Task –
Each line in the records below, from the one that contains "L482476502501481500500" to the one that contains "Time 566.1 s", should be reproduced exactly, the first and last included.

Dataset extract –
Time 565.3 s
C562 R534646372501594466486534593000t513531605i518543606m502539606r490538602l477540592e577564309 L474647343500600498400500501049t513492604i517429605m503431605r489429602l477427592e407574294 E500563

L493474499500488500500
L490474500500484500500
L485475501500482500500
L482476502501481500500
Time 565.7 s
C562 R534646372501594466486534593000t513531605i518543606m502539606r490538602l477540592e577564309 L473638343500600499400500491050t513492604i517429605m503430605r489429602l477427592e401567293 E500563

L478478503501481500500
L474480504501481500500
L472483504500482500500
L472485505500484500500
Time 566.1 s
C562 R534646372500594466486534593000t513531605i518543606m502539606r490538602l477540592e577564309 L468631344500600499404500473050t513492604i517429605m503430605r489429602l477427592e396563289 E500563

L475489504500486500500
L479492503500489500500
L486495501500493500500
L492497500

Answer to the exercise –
L482476502501481500500
Time 565.7 s
C562 R534646372501594466486534593000t513531605i518543606m502539606r490538602l477540592e577564309 L473638343500600499400500491050t513492604i517429605m503430605r489429602l477427592e401567293 E500563

L478478503501481500500
L474480504501481500500
L472483504500482500500
L472485505500484500500
Time 566.1 s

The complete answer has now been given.